The government wants to get the most money for the spectrum, and the people that are able to pay are the cellular operators. This shuts the door on small innovative companies that could take that spectrum and do exciting things.

The government isn’t interested in all this. Amy [Adams, ICT Minister] just wants as much money as she can get.

How could the government fairly distribute the spectrum?

Limits to the amount of bandwidth, a use it or lose it clause. A lot of countries do “beauty contests” where the best business case gets a slice of the spectrum.

That stuff encourages innovation.

Right now it’s a very short term view to maximise the return.

Are you working to lobby for a better deal for the smaller players in any future spectrum auctions?

You can’t beat city hall. I’d rather devote my energy to my customers.

I’m convinced the battle is lost, this government doesn’t care about small telcos, the bias is towards large companies won’t change anytime soon.

I’ve kind of given up on that. I’ve been dreadfully let down by Amy [Adams].

Is that a fair comment?

It’s her decision in the end. It’s absolutely her decision.

You and Minister Adams are related, she’s your sister-in-law. Is there a conflict of interest there? How does that effect your personal and business relationships?

We have an unspoken rule to not talk about telecommunication at all.

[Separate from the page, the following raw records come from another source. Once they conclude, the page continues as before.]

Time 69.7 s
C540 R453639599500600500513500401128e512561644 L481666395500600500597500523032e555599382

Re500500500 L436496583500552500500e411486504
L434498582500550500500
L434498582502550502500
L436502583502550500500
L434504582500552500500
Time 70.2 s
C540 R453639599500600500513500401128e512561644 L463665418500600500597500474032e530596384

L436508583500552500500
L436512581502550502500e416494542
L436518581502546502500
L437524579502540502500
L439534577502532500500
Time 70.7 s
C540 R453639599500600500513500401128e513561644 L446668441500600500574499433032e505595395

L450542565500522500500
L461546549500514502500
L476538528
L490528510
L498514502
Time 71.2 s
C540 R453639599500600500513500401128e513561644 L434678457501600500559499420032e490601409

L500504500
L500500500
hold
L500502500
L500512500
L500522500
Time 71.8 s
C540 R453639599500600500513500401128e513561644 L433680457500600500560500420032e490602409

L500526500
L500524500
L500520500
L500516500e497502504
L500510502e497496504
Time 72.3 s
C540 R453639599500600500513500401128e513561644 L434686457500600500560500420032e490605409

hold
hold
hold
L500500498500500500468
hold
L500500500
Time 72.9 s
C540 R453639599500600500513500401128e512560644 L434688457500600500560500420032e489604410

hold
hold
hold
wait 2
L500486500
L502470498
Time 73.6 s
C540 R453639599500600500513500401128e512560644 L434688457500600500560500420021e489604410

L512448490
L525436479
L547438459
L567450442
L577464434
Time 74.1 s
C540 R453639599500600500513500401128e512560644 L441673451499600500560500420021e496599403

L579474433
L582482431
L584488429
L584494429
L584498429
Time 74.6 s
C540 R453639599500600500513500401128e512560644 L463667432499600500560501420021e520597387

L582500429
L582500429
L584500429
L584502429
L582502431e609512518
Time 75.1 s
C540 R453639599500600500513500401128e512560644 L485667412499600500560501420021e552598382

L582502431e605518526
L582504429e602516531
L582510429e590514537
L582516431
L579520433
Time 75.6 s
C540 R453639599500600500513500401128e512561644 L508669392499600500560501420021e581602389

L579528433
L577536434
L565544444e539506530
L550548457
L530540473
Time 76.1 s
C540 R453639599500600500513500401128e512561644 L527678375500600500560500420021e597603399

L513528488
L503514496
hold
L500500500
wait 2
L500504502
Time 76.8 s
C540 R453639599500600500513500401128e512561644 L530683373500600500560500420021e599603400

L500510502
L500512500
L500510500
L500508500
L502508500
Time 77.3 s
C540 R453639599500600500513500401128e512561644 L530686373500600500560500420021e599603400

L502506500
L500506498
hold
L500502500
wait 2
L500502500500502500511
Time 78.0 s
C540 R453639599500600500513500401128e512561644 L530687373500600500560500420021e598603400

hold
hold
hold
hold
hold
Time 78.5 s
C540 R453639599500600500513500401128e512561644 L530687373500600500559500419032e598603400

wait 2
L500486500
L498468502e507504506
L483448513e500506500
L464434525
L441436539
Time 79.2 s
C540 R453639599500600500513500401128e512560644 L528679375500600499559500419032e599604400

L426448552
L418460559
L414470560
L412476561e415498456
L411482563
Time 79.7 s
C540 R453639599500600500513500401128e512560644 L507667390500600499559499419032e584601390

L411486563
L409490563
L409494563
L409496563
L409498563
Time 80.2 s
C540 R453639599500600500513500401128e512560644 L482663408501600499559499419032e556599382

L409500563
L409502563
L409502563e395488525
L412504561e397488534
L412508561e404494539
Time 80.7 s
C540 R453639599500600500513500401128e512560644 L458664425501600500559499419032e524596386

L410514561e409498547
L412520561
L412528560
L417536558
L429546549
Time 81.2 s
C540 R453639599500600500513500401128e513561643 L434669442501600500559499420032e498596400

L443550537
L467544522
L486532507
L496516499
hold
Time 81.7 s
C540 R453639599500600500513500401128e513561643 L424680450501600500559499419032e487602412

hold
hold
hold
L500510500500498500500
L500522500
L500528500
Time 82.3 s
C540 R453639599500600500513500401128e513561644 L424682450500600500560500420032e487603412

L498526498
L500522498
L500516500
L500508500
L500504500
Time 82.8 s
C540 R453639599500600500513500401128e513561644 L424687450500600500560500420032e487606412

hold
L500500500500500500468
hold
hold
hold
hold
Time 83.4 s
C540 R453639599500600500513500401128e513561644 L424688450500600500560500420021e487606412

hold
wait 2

It’s a real pain. Whenever I do need to talk to the government about anything to do with my business it goes through Steven Joyce, the government has put in a whole bunch of protocols.

I saw the strongly worded letter you sent to the Telecommunications Carriers Forum (TCF) in 2010 criticising them. Do you still feel that way?

Yes. This stuff really matters, this stuff really matters to my kids, it matters to New Zealand.

If you look at the guys at Weta, if you cut their umbilical cord to Hollywood they would wither and die.

How likely is it for New Zealand to get a second international internet cable in the next five to 10 years?

It’s inevitable that it will happen. The question is whether the people who invest will make any money.

The analogy I like to think of is hotels. The people who build flash hotels lose money, it’s the second or third owners that make the money. I have a concern that’s what’s going to happen.

The other problem is the Pacific Fibre guys have destroyed the market for everyone else.

It’s all about funding, the way you fund it is to get anchor tenants to commit to bandwidth.

Making that decision to commit is a big deal, you’re committing to international bandwidth for years into the future. All of this thinking, planning and work - that’s what a lot of people did with Pacific Fibre. Then that thing fell over. What happens when another person comes to your door?

The other issue with all of this is the America/China trade war. Chinese gear isn’t that cheap, it’s the Chinese funding. They’re throwing around a lot of money but they’ll only fund it if you use Chinese gear and the Americans are against that.

It’s going to be a difficult period for the next few years, but eventually the industry will forget [the failure of Pacific Fibre].